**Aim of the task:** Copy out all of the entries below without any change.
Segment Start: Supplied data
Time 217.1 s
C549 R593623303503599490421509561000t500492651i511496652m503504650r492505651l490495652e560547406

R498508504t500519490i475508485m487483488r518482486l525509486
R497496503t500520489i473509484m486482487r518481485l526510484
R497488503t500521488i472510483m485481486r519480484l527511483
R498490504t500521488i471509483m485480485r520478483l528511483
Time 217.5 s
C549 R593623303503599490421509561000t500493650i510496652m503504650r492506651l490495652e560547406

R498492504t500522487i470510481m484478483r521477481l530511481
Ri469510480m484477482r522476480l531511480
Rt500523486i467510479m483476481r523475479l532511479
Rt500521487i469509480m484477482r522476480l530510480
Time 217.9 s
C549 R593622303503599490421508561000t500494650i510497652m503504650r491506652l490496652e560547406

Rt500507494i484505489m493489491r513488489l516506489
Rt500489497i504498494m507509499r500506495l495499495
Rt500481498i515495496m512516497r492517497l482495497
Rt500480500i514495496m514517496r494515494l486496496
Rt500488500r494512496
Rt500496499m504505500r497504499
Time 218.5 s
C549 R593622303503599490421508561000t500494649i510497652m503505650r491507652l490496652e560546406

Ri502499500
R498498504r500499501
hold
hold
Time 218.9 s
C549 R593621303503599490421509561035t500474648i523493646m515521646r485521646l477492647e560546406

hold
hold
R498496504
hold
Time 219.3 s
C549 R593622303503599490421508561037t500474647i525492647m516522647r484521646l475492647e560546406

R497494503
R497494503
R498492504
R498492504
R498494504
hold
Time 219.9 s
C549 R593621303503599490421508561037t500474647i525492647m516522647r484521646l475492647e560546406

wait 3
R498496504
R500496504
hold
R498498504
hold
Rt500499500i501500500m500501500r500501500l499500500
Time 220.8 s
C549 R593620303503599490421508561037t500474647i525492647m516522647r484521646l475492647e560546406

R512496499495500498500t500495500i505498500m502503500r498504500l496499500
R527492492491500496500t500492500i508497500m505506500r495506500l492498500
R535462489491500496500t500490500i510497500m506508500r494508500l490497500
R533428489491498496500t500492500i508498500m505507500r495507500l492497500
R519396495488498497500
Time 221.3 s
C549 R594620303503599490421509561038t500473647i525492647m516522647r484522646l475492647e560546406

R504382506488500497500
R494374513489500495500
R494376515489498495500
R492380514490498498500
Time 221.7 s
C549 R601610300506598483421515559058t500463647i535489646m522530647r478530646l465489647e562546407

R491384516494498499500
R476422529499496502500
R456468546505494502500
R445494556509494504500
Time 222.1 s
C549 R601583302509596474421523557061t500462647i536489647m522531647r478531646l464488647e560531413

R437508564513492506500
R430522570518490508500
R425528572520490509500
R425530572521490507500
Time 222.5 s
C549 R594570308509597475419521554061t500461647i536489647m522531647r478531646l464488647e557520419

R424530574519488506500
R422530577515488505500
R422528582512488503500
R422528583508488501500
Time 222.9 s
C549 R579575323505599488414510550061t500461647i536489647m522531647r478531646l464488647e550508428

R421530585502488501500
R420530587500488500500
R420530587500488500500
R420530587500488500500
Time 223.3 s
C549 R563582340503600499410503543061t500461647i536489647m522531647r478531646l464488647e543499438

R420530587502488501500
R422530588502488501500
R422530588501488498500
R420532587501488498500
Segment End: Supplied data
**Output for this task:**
Time 217.1 s
C549 R593623303503599490421509561000t500492651i511496652m503504650r492505651l490495652e560547406

R498508504t500519490i475508485m487483488r518482486l525509486
R497496503t500520489i473509484m486482487r518481485l526510484
R497488503t500521488i472510483m485481486r519480484l527511483
R498490504t500521488i471509483m485480485r520478483l528511483
Time 217.5 s
C549 R593623303503599490421509561000t500493650i510496652m503504650r492506651l490495652e560547406

R498492504t500522487i470510481m484478483r521477481l530511481
Ri469510480m484477482r522476480l531511480
Rt500523486i467510479m483476481r523475479l532511479
Rt500521487i469509480m484477482r522476480l530510480
Time 217.9 s
C549 R593622303503599490421508561000t500494650i510497652m503504650r491506652l490496652e560547406

Rt500507494i484505489m493489491r513488489l516506489
Rt500489497i504498494m507509499r500506495l495499495
Rt500481498i515495496m512516497r492517497l482495497
Rt500480500i514495496m514517496r494515494l486496496
Rt500488500r494512496
Rt500496499m504505500r497504499
Time 218.5 s
C549 R593622303503599490421508561000t500494649i510497652m503505650r491507652l490496652e560546406

Ri502499500
R498498504r500499501
hold
hold
Time 218.9 s
C549 R593621303503599490421509561035t500474648i523493646m515521646r485521646l477492647e560546406

hold
hold
R498496504
hold
Time 219.3 s
C549 R593622303503599490421508561037t500474647i525492647m516522647r484521646l475492647e560546406

R497494503
R497494503
R498492504
R498492504
R498494504
hold
Time 219.9 s
C549 R593621303503599490421508561037t500474647i525492647m516522647r484521646l475492647e560546406

wait 3
R498496504
R500496504
hold
R498498504
hold
Rt500499500i501500500m500501500r500501500l499500500
Time 220.8 s
C549 R593620303503599490421508561037t500474647i525492647m516522647r484521646l475492647e560546406

R512496499495500498500t500495500i505498500m502503500r498504500l496499500
R527492492491500496500t500492500i508497500m505506500r495506500l492498500
R535462489491500496500t500490500i510497500m506508500r494508500l490497500
R533428489491498496500t500492500i508498500m505507500r495507500l492497500
R519396495488498497500
Time 221.3 s
C549 R594620303503599490421509561038t500473647i525492647m516522647r484522646l475492647e560546406

R504382506488500497500
R494374513489500495500
R494376515489498495500
R492380514490498498500
Time 221.7 s
C549 R601610300506598483421515559058t500463647i535489646m522530647r478530646l465489647e562546407

R491384516494498499500
R476422529499496502500
R456468546505494502500
R445494556509494504500
Time 222.1 s
C549 R601583302509596474421523557061t500462647i536489647m522531647r478531646l464488647e560531413

R437508564513492506500
R430522570518490508500
R425528572520490509500
R425530572521490507500
Time 222.5 s
C549 R594570308509597475419521554061t500461647i536489647m522531647r478531646l464488647e557520419

R424530574519488506500
R422530577515488505500
R422528582512488503500
R422528583508488501500
Time 222.9 s
C549 R579575323505599488414510550061t500461647i536489647m522531647r478531646l464488647e550508428

R421530585502488501500
R420530587500488500500
R420530587500488500500
R420530587500488500500
Time 223.3 s
C549 R563582340503600499410503543061t500461647i536489647m522531647r478531646l464488647e543499438

R420530587502488501500
R422530588502488501500
R422530588501488498500
R420532587501488498500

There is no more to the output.